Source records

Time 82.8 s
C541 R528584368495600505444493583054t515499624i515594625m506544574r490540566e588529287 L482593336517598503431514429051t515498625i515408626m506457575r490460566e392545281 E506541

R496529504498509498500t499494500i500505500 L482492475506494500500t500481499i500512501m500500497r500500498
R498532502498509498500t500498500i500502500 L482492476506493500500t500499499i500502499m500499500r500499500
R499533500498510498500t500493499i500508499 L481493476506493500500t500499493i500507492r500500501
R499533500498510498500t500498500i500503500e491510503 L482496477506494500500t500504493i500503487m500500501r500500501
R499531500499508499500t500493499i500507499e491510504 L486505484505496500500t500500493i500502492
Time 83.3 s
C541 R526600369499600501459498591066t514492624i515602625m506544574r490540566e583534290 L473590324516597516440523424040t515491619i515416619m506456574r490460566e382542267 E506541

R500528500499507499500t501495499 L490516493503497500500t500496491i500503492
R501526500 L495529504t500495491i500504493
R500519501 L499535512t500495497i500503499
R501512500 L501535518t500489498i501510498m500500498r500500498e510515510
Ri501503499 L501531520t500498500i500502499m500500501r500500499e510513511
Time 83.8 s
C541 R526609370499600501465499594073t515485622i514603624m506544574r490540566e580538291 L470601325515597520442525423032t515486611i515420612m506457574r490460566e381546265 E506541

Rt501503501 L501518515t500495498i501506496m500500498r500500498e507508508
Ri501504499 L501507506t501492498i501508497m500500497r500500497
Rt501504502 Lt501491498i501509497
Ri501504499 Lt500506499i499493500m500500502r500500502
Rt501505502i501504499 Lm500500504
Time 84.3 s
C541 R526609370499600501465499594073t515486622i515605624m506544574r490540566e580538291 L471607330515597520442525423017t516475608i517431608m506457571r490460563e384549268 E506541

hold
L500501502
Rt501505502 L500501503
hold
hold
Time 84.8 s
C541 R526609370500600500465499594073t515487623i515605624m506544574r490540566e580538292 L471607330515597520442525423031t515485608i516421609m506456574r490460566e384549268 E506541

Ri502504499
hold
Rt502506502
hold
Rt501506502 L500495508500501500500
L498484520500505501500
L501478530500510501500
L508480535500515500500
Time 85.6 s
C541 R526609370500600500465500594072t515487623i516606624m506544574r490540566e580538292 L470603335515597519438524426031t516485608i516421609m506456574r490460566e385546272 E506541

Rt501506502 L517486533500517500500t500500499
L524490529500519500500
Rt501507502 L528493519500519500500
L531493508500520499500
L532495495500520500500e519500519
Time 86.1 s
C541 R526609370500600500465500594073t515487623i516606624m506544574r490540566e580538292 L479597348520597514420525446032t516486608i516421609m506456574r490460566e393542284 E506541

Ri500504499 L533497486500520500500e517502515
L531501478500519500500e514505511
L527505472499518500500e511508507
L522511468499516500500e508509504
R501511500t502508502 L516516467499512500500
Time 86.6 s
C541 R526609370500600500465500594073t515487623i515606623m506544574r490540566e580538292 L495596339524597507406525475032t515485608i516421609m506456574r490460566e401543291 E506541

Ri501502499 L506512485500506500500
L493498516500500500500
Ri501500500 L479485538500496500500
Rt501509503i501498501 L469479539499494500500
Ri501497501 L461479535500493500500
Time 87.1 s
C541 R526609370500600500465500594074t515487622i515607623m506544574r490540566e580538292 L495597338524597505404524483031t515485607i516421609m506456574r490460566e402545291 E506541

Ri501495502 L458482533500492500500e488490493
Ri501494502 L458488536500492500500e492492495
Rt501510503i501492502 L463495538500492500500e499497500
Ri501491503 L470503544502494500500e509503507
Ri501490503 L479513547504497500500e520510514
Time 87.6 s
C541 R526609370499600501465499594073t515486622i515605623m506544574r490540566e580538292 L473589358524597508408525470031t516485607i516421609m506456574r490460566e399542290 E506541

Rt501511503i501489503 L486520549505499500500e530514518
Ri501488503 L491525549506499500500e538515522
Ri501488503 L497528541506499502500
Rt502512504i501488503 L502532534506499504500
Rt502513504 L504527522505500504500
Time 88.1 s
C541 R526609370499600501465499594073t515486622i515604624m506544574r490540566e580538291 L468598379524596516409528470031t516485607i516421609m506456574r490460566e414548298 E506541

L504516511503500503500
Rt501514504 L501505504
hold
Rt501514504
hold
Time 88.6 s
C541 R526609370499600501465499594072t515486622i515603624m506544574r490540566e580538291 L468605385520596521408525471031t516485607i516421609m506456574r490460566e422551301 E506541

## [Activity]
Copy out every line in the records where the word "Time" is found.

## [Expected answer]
Time 82.8 s
Time 83.3 s
Time 83.8 s
Time 84.3 s
Time 84.8 s
Time 85.6 s
Time 86.1 s
Time 86.6 s
Time 87.1 s
Time 87.6 s
Time 88.1 s
Time 88.6 s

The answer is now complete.